Hal ini disampaikan oleh Ketua Korkom Himpunan Mahasiswa Islam (HMI) Universitas Negeri Jakarta (UNJ), Aan Yusufianto. Ia memandang jika sebagai Mahasiswa, kita tidak harus selalu menggelar aksi unjuk rasa yang bersifat momentum saja. Jika ada upaya perubahan dan menyikapi persoalan yang ada, Mahasiswa bisa melakukan dengan kegaiatan lain yang lebih bisa menyadarkan rakyat akan adanya gerakan perubahan itu.

“Aksi Mahasiswa tidak hanya sebatas aksi rutinitas. Kalau memang turun di lapangan tidak harus dilakukan, bisa dengan melakukan kegiatan sosial, bukan hanya aksi kita juga bisa melakukan kegiatan lain selain aksi. Dan ini kritik juga kepada Mahasiswa,” kata Aan kepada wartawan di Jakarta Pusat, Jumat (19/5/2017).

Hal senada juga disampaikan oleh Ketua Cabang Gerakan Mahasiswa Kristen Indonesia (GMKI) Jakarta, Tamtam Sanjaya. Ia mengatakan jika pihaknya tidak akan mengerahkan kadernya untuk ikut aksi 22 Mei besok. Hal ini disampaikan Tamtam lantaran secara organisasi, GMKI sendiri tidak ada instruksi terkait keikutsertaannya pada aksi yang digagas oleh BEM-SI tersebut.

“Instruksi bahwa GMKI tidak ikut serta dalam aksi tanggal 22 Mei,” kata Tamtam.

Ketua GMNI Jakarta Timur, Yohana Maris Budianti, juga menyampaikan hal serupa. Pasalnya, ia meminta agar Aksi 22 Mei tidak dibesar-besarkan karena merupakan aksi klaim sepihak saja.

“Aksi 22 Mei bagi kami tidak perlu dibesarkan karena dilakukan oleh oknum – oknum yang tidak bertanggungjawab, dan juga harus dianalisa terlebih dahulu sebelum menurunkan Presiden,” jelas Yohana.

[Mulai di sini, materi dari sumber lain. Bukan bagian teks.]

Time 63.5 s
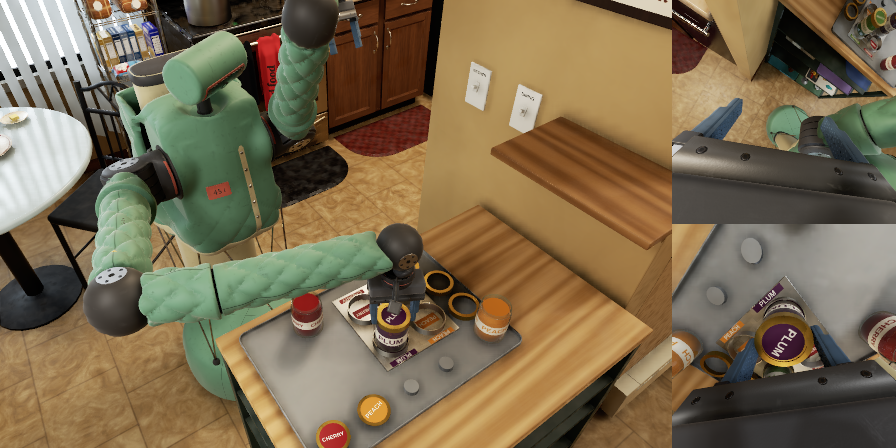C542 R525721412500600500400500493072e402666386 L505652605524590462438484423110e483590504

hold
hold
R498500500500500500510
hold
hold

Dan selanjutnya Ketua PC Hikmahbudhi Jakarta Timur, Abhinyano juga menyatakan penyesalannya terkait adanya salah satu isu yang akan dibawa dalam Aksi 22 Mei nanti, yakni desakan agar Presiden Joko Widodo mengundurkan diri.

“Kami kelompok Cipayung mengutuk keras aksi penggulingan Presiden atau Aksi Makar tersebut. Kita sebagai Mahasiswa memang harus punya fungsi kontrol. Kita wajib mengkritisi pemerintah, tapi dalam konteks kritis yang sehat, tidak harus langsung menurunkan Presiden. Aksi yang dilakukan tanggal 22 Mei besok tidak menggambarkan fungsi kontrol Mahasiswa kepada Pemerintah yang sehat, melainkan aksi penghancuran Negara,” tegas Abhi.